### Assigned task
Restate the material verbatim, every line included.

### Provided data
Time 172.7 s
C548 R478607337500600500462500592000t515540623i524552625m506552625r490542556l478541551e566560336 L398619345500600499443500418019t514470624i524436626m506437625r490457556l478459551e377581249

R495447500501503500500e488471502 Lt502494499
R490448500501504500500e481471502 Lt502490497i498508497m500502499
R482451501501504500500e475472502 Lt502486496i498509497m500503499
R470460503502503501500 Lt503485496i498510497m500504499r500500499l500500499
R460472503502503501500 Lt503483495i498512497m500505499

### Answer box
Time 172.7 s
C548 R478607337500600500462500592000t515540623i524552625m506552625r490542556l478541551e566560336 L398619345500600499443500418019t514470624i524436626m506437625r490457556l478459551e377581249

R495447500501503500500e488471502 Lt502494499
R490448500501504500500e481471502 Lt502490497i498508497m500502499
R482451501501504500500e475472502 Lt502486496i498509497m500503499
R470460503502503501500 Lt503485496i498510497m500504499r500500499l500500499
R460472503502503501500 Lt503483495i498512497m500505499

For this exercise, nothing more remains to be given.